If Andersen's adopted genre is the urban noir, complete with suitably hardboiled voiceovers, Zizek's is a mix of melodrama and comedy — the latter being distinctly of the stand-up variety. Did you hear the one about the id, the ego, and the superego? They got stirred up in Duck Soup, and Groucho floated to the top. (Or did he? A critic acquaintance of mine has begged to differ, arguing that Groucho is too unhinged to serve as mediator of a pillow fight, much less of the psyche.) Zizek, defying the critic du jour, generally resists the rule of thumb — although he does teasingly allow that Dead of Night is "wonderful," that Blue is the brightest of Kieslowski's "Three Colors," that the heretofore unrevived Alien Resurrection is finally ready to burst out of Fox's chest and into the cultist's canon.

Hmmm. Is there not some foreign creature that yearns to explode out of Zizek's head?
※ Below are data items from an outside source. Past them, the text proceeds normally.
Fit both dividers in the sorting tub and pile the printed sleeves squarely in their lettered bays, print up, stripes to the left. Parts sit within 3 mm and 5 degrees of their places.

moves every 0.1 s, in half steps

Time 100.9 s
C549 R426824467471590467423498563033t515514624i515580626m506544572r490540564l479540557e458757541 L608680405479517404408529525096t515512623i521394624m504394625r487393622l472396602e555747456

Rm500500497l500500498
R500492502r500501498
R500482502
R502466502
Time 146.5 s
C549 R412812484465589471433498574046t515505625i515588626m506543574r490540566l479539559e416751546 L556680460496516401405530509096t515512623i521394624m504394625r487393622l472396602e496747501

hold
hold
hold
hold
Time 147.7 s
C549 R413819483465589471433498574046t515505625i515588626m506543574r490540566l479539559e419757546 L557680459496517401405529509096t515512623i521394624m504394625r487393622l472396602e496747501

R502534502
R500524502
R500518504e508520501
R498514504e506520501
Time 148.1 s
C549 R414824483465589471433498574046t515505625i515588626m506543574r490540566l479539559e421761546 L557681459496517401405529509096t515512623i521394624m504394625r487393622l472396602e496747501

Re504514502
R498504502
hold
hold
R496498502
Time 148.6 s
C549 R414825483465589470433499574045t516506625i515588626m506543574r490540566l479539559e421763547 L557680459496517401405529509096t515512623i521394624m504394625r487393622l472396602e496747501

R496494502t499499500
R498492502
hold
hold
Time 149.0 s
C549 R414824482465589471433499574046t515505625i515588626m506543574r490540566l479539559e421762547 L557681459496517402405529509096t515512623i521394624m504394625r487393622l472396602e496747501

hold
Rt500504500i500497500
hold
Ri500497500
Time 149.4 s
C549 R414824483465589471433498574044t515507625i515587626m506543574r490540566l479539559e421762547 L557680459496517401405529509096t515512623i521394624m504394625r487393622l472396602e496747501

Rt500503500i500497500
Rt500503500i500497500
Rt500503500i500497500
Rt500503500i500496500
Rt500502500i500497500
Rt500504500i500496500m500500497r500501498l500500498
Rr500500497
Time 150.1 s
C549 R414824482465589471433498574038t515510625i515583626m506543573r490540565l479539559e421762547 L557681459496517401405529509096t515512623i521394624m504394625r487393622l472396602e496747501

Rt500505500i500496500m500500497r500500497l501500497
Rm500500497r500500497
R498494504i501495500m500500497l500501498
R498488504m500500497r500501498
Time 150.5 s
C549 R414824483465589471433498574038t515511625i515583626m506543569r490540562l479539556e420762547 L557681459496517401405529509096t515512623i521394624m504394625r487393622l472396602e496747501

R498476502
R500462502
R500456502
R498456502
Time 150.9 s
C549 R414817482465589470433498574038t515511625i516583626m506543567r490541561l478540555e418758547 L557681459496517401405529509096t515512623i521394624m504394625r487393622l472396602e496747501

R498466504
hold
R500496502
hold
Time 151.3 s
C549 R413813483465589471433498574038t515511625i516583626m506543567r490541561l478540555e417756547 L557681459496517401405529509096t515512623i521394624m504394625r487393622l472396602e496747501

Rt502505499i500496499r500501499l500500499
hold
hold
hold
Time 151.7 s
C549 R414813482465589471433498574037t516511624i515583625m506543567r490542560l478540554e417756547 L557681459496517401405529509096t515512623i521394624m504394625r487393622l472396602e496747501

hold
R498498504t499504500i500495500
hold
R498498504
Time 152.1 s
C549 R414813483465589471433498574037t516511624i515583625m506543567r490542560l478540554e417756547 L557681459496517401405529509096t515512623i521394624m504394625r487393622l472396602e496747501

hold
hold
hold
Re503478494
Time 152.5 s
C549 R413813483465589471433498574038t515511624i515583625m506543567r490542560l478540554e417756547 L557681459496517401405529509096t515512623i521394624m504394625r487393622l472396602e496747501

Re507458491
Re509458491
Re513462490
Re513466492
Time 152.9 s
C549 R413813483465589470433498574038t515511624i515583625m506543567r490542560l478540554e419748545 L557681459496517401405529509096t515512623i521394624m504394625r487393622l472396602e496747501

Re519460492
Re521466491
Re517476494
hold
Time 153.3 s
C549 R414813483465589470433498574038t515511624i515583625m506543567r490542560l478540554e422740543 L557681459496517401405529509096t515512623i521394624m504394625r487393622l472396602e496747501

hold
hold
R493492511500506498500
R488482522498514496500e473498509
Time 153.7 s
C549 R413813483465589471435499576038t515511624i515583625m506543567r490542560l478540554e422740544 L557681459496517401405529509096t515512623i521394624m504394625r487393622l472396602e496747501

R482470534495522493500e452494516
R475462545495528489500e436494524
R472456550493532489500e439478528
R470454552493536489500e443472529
Catholic as this critic's tastes may be, his Pervert's Guide plays it straight in more ways than one. Norman's unmistakably swishy traipse up from the ground floor (i.e., from ego to superego) passes without comment — as does the vast majority of cinema that isn't white European. Thanks for the wonders of modern technology, whereby even rural Mali has a laptop rep house, the reach of this psychoanalytic critic is global (at least in theory), but the strength of his grasp leaves something to be desired. Maybe the Mother of all film theorists should take a trip out of the cellar.